Data research strengthened by Kingland gift
Two faculty members in the College of Liberal Arts and Sciences were awarded named faculty positions thanks to a generous donation from Kingland Corporation and its owners, David and Deb Kingland. Hridesh Rajan, professor in the Department of Computer Science, was named Kingland Professor of Data Analytics. Stephen Vardeman, University Professor in the Department of Statistics and the Department of Industrial and Manufacturing Systems Engineering, was named Kingland Data Analytics Faculty Fellow. The awards are part of a $1.5 million donation to the College of Liberal Arts and Sciences, the College of Business and the College of Engineering by Kingland, a global leader in data quality control, development and risk management, and from a personal donation by its owners, David and Deb Kingland, to support several areas in data science. The donation also established the Kingland Data Analytics Scholarship Fund, which will help attract top students and make the opportunity for a degree in data programs available to more students.
Like many outdoor enthusiasts, Betsy Swanner spent time at the lake this summer. But instead of seeking sun and waves, she was on the hunt for harmful algal blooms.
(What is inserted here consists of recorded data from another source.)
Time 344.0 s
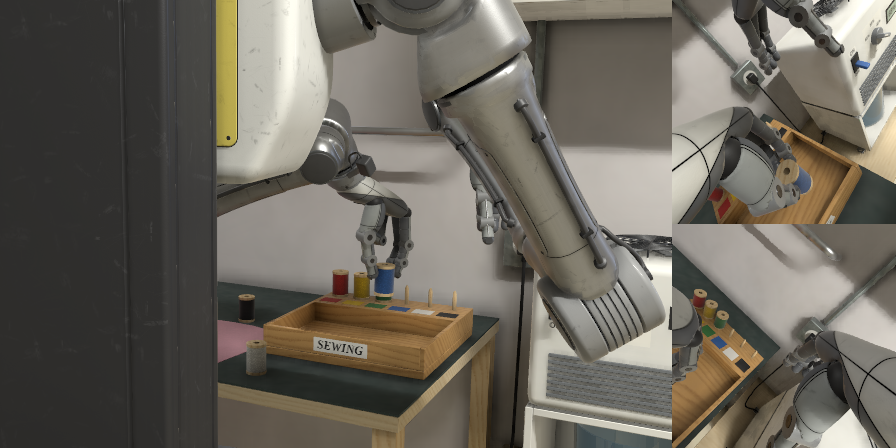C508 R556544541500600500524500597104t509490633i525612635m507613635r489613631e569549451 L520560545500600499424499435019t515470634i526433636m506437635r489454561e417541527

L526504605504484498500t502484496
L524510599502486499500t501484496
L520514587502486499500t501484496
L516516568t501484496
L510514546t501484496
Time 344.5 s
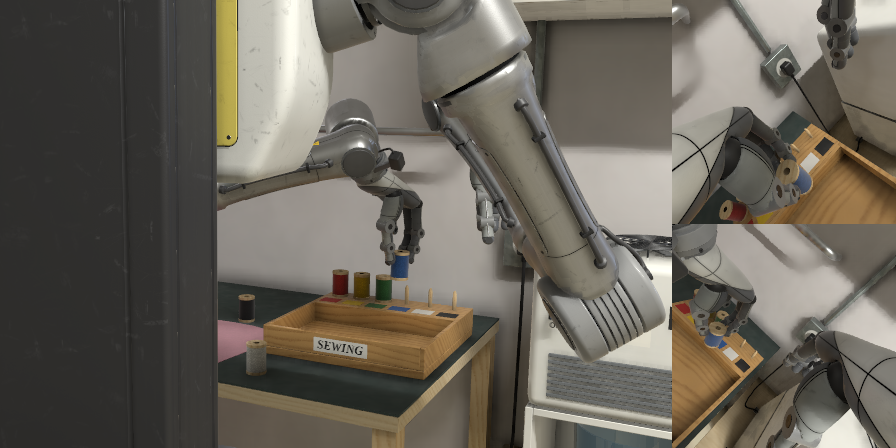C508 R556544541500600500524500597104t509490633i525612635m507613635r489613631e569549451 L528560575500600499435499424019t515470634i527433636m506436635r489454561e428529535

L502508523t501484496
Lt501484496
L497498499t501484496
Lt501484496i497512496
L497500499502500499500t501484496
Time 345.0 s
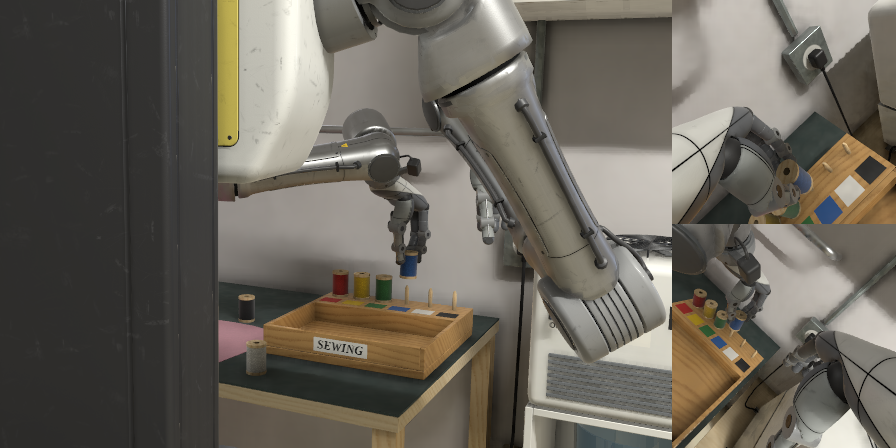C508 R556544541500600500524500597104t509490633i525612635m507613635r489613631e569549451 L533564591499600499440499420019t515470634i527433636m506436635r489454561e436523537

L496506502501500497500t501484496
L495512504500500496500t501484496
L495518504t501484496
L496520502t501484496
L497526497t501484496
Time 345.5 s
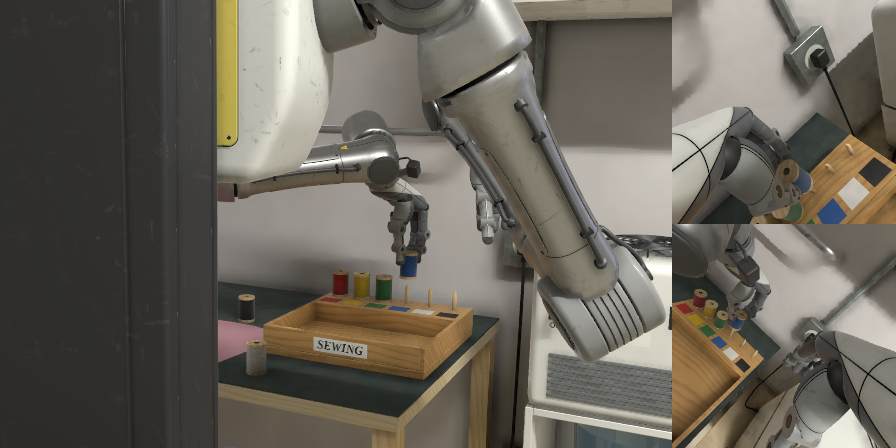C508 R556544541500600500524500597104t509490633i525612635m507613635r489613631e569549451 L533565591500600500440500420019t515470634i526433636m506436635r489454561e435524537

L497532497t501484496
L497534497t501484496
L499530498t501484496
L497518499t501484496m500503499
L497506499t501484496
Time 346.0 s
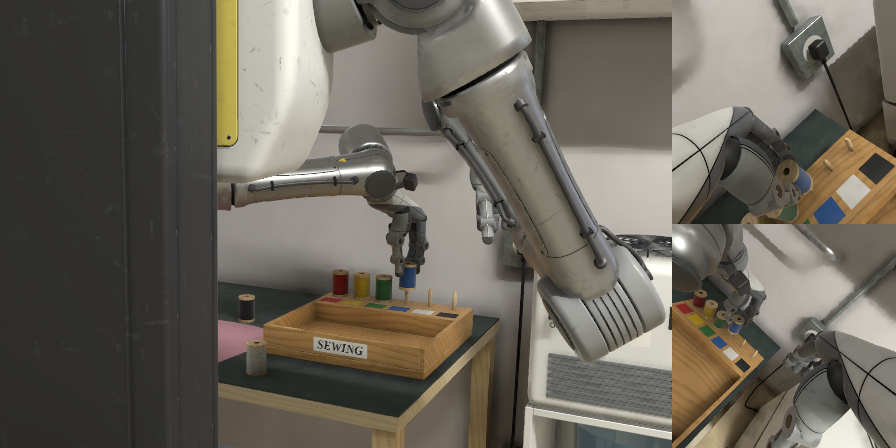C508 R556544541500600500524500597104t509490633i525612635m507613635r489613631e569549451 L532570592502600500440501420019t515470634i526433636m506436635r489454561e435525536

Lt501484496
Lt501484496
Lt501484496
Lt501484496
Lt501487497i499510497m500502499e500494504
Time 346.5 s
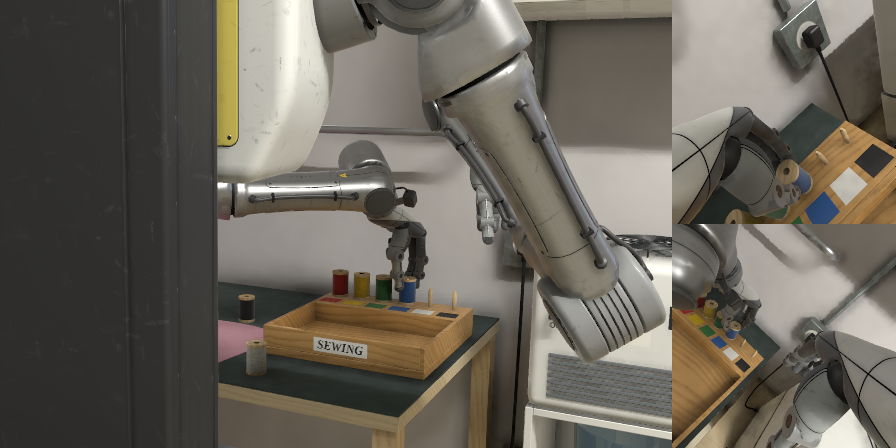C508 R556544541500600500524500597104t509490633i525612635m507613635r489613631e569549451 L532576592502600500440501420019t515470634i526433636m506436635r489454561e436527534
Swanner, an assistant professor in the Department of Geological and Atmospheric Sciences, is investigating how iron contributes to harmful algal blooms in an effort to better understand, monitor and perhaps prevent the blooms. She said harmful algal blooms are a big environmental problem for water quality in the Midwest and across the globe. Her research hopes to understand the bloom process for further study.
Care for chronically ill children may suffer when parents and doctors are at odds
Parents are often thrust into the role of advocate when their child is diagnosed with a chronic illness, but see it as their responsibility to ensure their child gets the best care. Katherine Rafferty, a lecturer in psychology and communication studies, researches the challenges parents face when communicating with their child's medical team. Rafferty says if those lines of communication break down, the child’s quality of care is likely to suffer.
An adventure in Iowa arts
Joseph Alan Smith’s degree from Iowa State has given him the foundation to succeed in any creative genre. Smith (’16 performing arts) went from studying great actors at ISU to auditioning them for his very own show, including an actor from NBC’s “This Is Us” drama. His show, “Outed,” is a web TV series filmed in Iowa with support of the Iowa Arts Council. It will be released this fall online. In addition, Smith is using his training from ISU to explore additional producing roles and is developing short films to submit to film festivals.
Finding nature’s ‘backup plan’
A recent LAS study upends established models of forecasting co-extinction in complex ecosystems. The research casts new light on how biologists understand the likelihood of “co-extinction”—the extinction of one species leading to the demise of other “mutualist” species, or plants and animals that depend on one another for survival. Haldre Rogers, assistant professor in the Department of Ecology, Evolution and Organismal Biology (EEOB), said the study turned up good news that many mutualist species are not as vulnerable as once thought. “Nature seems to have some backup plans when you need them,” Rogers said.